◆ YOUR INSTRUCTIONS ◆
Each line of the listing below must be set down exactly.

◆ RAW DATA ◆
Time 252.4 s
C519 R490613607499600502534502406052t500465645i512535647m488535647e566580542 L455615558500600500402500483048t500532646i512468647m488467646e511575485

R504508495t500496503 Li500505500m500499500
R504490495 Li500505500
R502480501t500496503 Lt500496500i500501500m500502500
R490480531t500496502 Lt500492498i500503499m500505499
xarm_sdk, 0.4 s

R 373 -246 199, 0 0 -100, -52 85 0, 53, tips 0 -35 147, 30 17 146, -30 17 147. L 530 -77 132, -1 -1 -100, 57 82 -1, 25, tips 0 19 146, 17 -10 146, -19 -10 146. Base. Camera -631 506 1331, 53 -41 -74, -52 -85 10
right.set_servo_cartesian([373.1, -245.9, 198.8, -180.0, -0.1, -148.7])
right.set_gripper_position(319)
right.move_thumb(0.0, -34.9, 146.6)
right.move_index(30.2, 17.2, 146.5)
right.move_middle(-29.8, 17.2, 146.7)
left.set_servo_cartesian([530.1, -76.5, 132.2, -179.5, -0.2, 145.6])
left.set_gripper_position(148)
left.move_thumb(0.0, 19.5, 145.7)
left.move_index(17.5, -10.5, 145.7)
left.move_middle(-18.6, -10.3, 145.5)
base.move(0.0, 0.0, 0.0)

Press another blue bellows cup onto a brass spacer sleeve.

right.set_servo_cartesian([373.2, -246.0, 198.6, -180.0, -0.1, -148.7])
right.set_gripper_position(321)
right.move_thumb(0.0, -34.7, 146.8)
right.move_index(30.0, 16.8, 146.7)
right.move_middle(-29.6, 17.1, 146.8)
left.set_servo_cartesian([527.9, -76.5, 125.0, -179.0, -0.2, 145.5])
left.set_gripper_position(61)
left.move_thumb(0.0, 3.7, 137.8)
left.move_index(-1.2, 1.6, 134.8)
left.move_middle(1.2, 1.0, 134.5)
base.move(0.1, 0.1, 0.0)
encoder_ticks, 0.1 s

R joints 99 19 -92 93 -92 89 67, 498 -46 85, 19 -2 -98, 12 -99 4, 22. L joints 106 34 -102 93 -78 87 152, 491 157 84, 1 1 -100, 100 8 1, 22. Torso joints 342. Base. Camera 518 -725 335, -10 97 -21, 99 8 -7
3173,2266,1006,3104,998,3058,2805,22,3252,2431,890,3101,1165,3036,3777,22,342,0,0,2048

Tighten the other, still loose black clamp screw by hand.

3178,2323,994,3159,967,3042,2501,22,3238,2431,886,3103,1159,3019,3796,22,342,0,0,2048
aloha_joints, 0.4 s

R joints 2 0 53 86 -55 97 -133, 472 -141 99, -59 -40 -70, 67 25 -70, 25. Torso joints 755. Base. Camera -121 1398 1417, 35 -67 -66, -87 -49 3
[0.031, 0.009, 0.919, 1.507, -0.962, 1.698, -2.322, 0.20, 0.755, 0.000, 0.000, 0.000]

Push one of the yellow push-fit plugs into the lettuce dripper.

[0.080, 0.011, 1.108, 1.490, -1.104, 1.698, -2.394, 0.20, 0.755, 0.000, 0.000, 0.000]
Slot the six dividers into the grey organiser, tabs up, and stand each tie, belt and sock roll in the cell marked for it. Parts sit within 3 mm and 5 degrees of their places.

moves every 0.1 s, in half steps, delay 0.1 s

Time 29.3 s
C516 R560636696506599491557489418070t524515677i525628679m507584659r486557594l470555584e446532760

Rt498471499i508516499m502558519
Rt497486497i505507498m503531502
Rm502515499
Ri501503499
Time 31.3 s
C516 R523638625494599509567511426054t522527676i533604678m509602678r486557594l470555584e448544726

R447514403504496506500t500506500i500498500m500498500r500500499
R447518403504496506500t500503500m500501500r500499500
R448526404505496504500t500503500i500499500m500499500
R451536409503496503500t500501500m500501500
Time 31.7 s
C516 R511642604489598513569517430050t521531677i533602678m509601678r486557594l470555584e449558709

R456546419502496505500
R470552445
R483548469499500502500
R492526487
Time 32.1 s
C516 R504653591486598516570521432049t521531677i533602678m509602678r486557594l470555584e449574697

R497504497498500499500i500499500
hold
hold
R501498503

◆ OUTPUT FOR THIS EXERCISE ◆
Time 252.4 s
C519 R490613607499600502534502406052t500465645i512535647m488535647e566580542 L455615558500600500402500483048t500532646i512468647m488467646e511575485

R504508495t500496503 Li500505500m500499500
R504490495 Li500505500
R502480501t500496503 Lt500496500i500501500m500502500
R490480531t500496502 Lt500492498i500503499m500505499
xarm_sdk, 0.4 s

R 373 -246 199, 0 0 -100, -52 85 0, 53, tips 0 -35 147, 30 17 146, -30 17 147. L 530 -77 132, -1 -1 -100, 57 82 -1, 25, tips 0 19 146, 17 -10 146, -19 -10 146. Base. Camera -631 506 1331, 53 -41 -74, -52 -85 10
right.set_servo_cartesian([373.1, -245.9, 198.8, -180.0, -0.1, -148.7])
right.set_gripper_position(319)
right.move_thumb(0.0, -34.9, 146.6)
right.move_index(30.2, 17.2, 146.5)
right.move_middle(-29.8, 17.2, 146.7)
left.set_servo_cartesian([530.1, -76.5, 132.2, -179.5, -0.2, 145.6])
left.set_gripper_position(148)
left.move_thumb(0.0, 19.5, 145.7)
left.move_index(17.5, -10.5, 145.7)
left.move_middle(-18.6, -10.3, 145.5)
base.move(0.0, 0.0, 0.0)

Press another blue bellows cup onto a brass spacer sleeve.

right.set_servo_cartesian([373.2, -246.0, 198.6, -180.0, -0.1, -148.7])
right.set_gripper_position(321)
right.move_thumb(0.0, -34.7, 146.8)
right.move_index(30.0, 16.8, 146.7)
right.move_middle(-29.6, 17.1, 146.8)
left.set_servo_cartesian([527.9, -76.5, 125.0, -179.0, -0.2, 145.5])
left.set_gripper_position(61)
left.move_thumb(0.0, 3.7, 137.8)
left.move_index(-1.2, 1.6, 134.8)
left.move_middle(1.2, 1.0, 134.5)
base.move(0.1, 0.1, 0.0)
encoder_ticks, 0.1 s

R joints 99 19 -92 93 -92 89 67, 498 -46 85, 19 -2 -98, 12 -99 4, 22. L joints 106 34 -102 93 -78 87 152, 491 157 84, 1 1 -100, 100 8 1, 22. Torso joints 342. Base. Camera 518 -725 335, -10 97 -21, 99 8 -7
3173,2266,1006,3104,998,3058,2805,22,3252,2431,890,3101,1165,3036,3777,22,342,0,0,2048

Tighten the other, still loose black clamp screw by hand.

3178,2323,994,3159,967,3042,2501,22,3238,2431,886,3103,1159,3019,3796,22,342,0,0,2048
aloha_joints, 0.4 s

R joints 2 0 53 86 -55 97 -133, 472 -141 99, -59 -40 -70, 67 25 -70, 25. Torso joints 755. Base. Camera -121 1398 1417, 35 -67 -66, -87 -49 3
[0.031, 0.009, 0.919, 1.507, -0.962, 1.698, -2.322, 0.20, 0.755, 0.000, 0.000, 0.000]

Push one of the yellow push-fit plugs into the lettuce dripper.

[0.080, 0.011, 1.108, 1.490, -1.104, 1.698, -2.394, 0.20, 0.755, 0.000, 0.000, 0.000]
Slot the six dividers into the grey organiser, tabs up, and stand each tie, belt and sock roll in the cell marked for it. Parts sit within 3 mm and 5 degrees of their places.

moves every 0.1 s, in half steps, delay 0.1 s

Time 29.3 s
C516 R560636696506599491557489418070t524515677i525628679m507584659r486557594l470555584e446532760

Rt498471499i508516499m502558519
Rt497486497i505507498m503531502
Rm502515499
Ri501503499
Time 31.3 s
C516 R523638625494599509567511426054t522527676i533604678m509602678r486557594l470555584e448544726

R447514403504496506500t500506500i500498500m500498500r500500499
R447518403504496506500t500503500m500501500r500499500
R448526404505496504500t500503500i500499500m500499500
R451536409503496503500t500501500m500501500
Time 31.7 s
C516 R511642604489598513569517430050t521531677i533602678m509601678r486557594l470555584e449558709

R456546419502496505500
R470552445
R483548469499500502500
R492526487
Time 32.1 s
C516 R504653591486598516570521432049t521531677i533602678m509602678r486557594l470555584e449574697

R497504497498500499500i500499500
hold
hold
R501498503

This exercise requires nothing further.